As we can see, the posterior samples are fairly close to the likelihood that we plotted earlier. This is not so surprising since the prior is relatively diffuse and so the likelihood function dominates the posterior. Here, we can also clearly see the bands of y0y_0 on the x-axis, which occur because we model that variable as an integer. Finally, let's run some posterior samples throught the model and do some forecasting.

# create a new time vector to do some forecasting
t = np.linspace(0, 20)

# draw 1000 samples from the posterior
for i in range(1000):
    idx = np.random.randint(0, samples.shape[0])
    y = samples[i,0]*np.exp(samples[i,1]*t)

    # plot each posterior sample
    plt.plot(t, y, c='k', alpha=0.01, zorder=0)

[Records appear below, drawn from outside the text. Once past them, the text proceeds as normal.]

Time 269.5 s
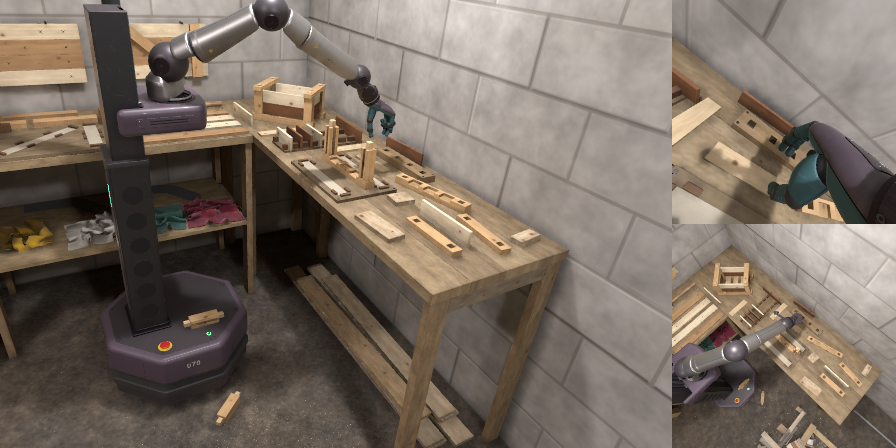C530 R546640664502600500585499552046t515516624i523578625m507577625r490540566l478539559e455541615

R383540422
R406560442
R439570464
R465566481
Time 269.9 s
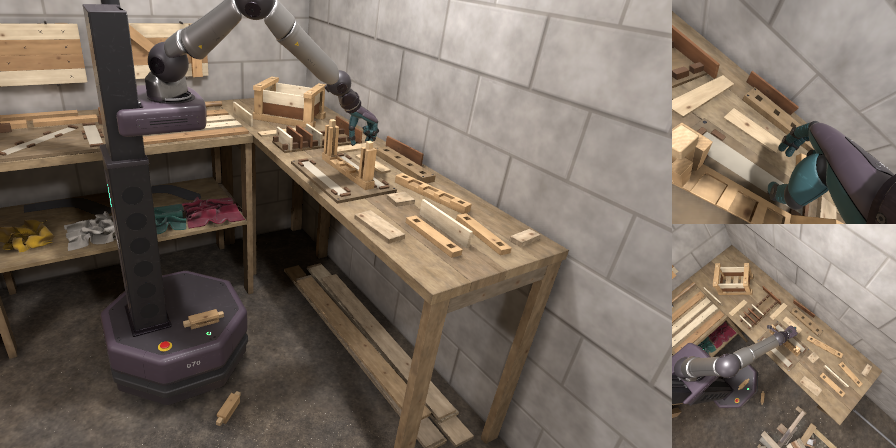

# plot the data along with the posterior samples
plt.scatter(x_data, y_data, c='r')
plt.savefig('../images/forecasting.png', bbox_inches='tight')
Equator split

Here, we have cranked the time-horizon up to 20, so we predict for 6 days into the future. Since we are using a probabilistic (Bayesian) model, we also get the uncertainty of the forecast. This tells us that the uncertainty increases the futher we try to predict, and after only 6 days into the future, there could be anything between 4000 and 8000 cases. This is a really important takeaway, since it allows for decision makers such as hospitals to make preparations for the worst-case scenario. Using the Bayesian formalism, obtaining such worst-case estimates is straightforward and relatively painless.